現代人が抱える悩みや日々わいてくる心のもやもやに、
多くの人とその人生に向き合い、心を癒してきたあの人がアドバイス。
今回の回答者は、禅宗の僧侶・宇野全智さんです。
「自分を良く見せたい」という願望があり、必要以上に高価な物を身につけたり、知ったかぶりをしてしまいます。お金がないときでも、後輩にはおごらずにいられません。最近はそんな自分に疲れてきました。そろそろ見栄っぱりを卒業したいです。
見栄は
自信のなさの裏返し
自分をよく見せようとしたり見栄をはる行動の根底にあるのは、人より自分が上でいたいという気持ち、つまりマウンティングに近い気持ちがあるのではないかと、私は思います。

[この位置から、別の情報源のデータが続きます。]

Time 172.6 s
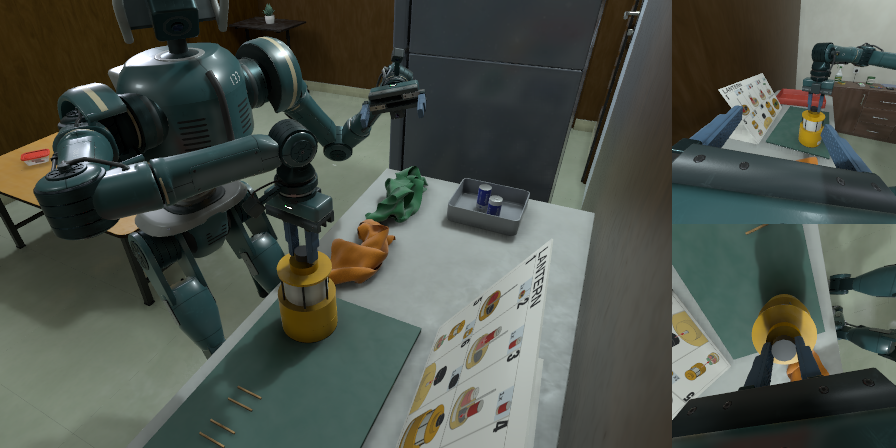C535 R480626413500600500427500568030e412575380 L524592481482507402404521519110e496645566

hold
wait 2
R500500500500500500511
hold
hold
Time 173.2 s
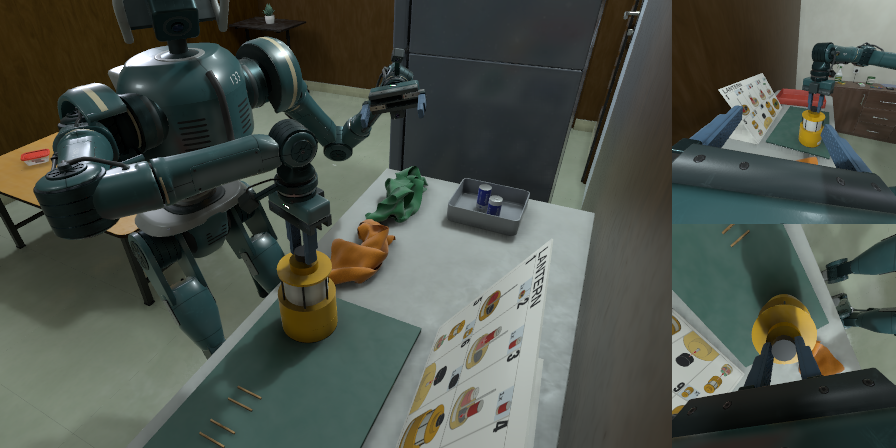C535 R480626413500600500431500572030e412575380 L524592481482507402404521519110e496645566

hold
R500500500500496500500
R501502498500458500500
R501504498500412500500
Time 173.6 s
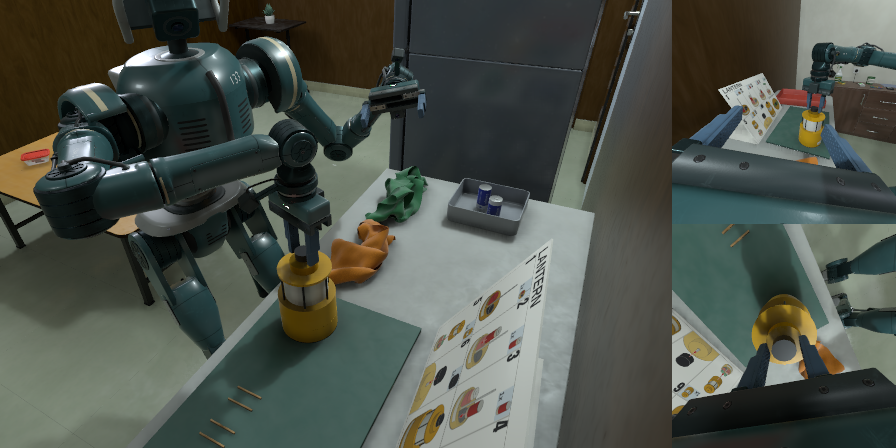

同時に、見栄は自信のなさの表れでもあるでしょう。だからこそ、高級な服や時計で自分を〝かさ増し″ して「あなたより私の方が上」と示したいし、「すごい」とほめてもらいたいのかもしれません。
むやみに自慢したりマウントを取る人に接したとき、あなたはどう思うでしょう。憧れたり尊敬したりしますか?「自分も同じことをしている」と気づくと、スッと酔いが覚めるように、見栄をはる心が消えることがあります。
そのままの自分では
自信は持てない
ただ、自信は何もしないで出てくるものではありませんね。「みんな違って、みんないい」という言葉がありますが、禅ではそのままの自分で「いい」にはなりません。やはり、仏のように素敵な人になろうとする努力が必要です。そして、「素敵な人だな」と思われたり、感謝されたりしたときに初めて自信がうまれるのだと思います。
見栄を良い行いや思いに変える
禅では古くから『無財の七施(しちせ)』という教えがあります。

どれもなにげないことですが、こういうことができたら素敵です。やさしい目で相手を見たり、「この人の仕事がうまくいくといいな」と願ったり、何か特別なことをしなくてもいいのです。毎日の生活の中で、素敵な人になるための行いをしていけば、自分に自信がついてきます。すると、見栄という余計なアクセサリーはいらなくなるでしょう。